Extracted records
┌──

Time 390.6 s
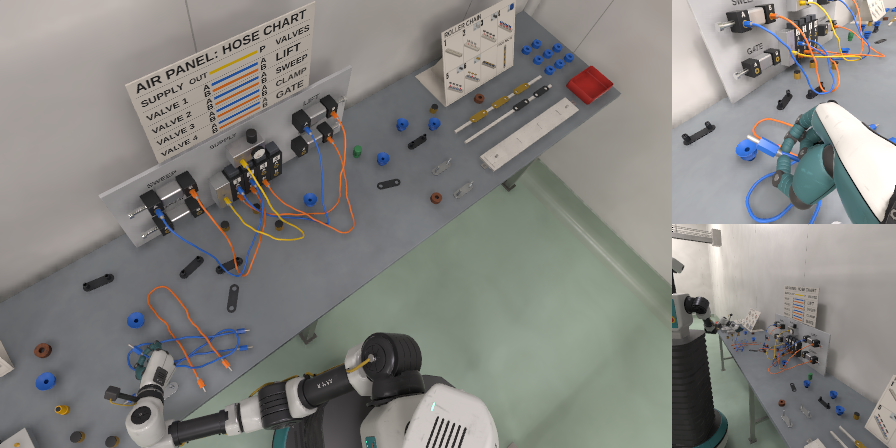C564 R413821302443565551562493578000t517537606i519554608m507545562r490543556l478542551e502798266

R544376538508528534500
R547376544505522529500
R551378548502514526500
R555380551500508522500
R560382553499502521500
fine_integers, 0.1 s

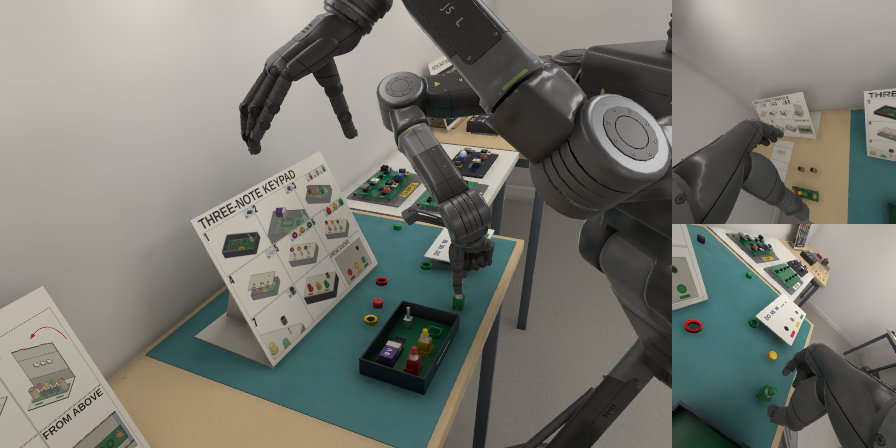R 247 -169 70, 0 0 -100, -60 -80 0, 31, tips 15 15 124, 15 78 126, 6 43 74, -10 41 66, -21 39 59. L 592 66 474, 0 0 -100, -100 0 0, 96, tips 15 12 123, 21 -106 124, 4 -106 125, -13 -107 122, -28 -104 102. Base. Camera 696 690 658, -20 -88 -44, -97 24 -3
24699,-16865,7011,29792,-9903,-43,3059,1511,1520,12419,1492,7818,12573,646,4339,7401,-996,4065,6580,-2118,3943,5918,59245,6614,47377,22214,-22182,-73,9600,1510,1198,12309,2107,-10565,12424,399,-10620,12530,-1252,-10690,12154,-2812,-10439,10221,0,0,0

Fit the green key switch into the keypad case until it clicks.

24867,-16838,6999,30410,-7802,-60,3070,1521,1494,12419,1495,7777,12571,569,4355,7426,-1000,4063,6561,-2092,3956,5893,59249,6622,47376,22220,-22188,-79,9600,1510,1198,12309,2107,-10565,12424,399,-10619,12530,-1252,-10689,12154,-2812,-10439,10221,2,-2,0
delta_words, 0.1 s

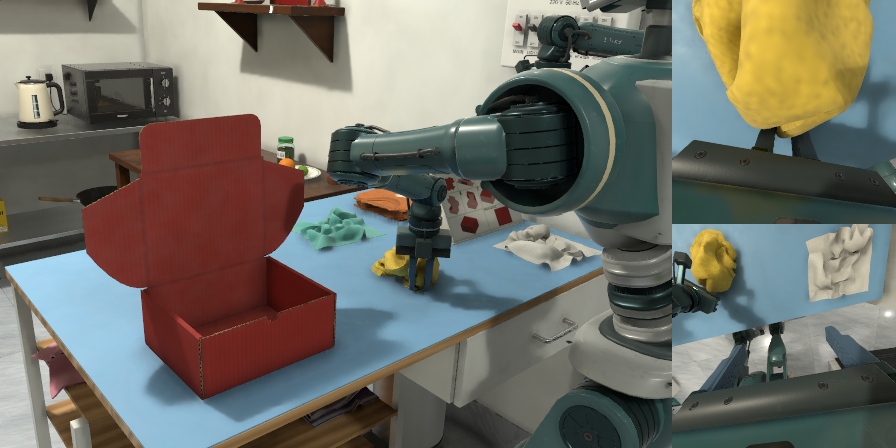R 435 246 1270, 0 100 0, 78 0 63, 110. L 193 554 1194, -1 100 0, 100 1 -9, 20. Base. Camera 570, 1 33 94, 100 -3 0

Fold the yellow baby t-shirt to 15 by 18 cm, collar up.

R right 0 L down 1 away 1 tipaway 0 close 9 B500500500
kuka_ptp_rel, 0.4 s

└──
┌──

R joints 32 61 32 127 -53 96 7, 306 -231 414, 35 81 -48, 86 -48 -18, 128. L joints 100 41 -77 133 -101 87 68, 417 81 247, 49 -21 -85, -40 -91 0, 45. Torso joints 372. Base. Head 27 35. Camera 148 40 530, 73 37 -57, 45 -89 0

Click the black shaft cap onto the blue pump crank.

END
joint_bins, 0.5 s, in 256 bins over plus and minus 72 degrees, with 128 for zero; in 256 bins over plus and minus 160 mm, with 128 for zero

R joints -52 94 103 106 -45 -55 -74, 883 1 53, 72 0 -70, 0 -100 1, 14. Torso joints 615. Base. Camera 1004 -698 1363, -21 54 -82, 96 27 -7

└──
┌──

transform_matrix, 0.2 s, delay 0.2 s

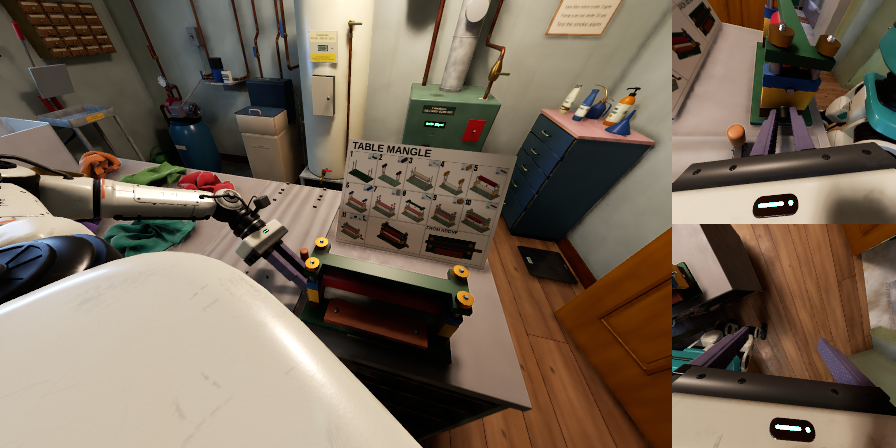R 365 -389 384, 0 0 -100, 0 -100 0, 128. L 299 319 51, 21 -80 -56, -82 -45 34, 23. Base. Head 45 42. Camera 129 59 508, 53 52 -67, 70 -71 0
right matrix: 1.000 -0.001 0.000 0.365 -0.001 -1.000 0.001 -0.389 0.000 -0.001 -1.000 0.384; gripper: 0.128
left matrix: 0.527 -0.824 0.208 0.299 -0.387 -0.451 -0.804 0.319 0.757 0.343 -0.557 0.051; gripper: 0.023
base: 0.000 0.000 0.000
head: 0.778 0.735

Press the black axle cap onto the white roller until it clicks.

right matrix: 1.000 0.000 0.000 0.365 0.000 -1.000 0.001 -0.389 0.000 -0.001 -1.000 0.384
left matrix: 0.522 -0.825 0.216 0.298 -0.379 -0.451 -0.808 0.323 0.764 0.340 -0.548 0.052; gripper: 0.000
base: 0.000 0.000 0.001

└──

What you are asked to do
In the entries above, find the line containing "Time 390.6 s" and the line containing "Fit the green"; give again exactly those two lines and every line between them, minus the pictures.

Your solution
Time 390.6 s
C564 R413821302443565551562493578000t517537606i519554608m507545562r490543556l478542551e502798266

R544376538508528534500
R547376544505522529500
R551378548502514526500
R555380551500508522500
R560382553499502521500
fine_integers, 0.1 s

R 247 -169 70, 0 0 -100, -60 -80 0, 31, tips 15 15 124, 15 78 126, 6 43 74, -10 41 66, -21 39 59. L 592 66 474, 0 0 -100, -100 0 0, 96, tips 15 12 123, 21 -106 124, 4 -106 125, -13 -107 122, -28 -104 102. Base. Camera 696 690 658, -20 -88 -44, -97 24 -3
24699,-16865,7011,29792,-9903,-43,3059,1511,1520,12419,1492,7818,12573,646,4339,7401,-996,4065,6580,-2118,3943,5918,59245,6614,47377,22214,-22182,-73,9600,1510,1198,12309,2107,-10565,12424,399,-10620,12530,-1252,-10690,12154,-2812,-10439,10221,0,0,0

Fit the green key switch into the keypad case until it clicks.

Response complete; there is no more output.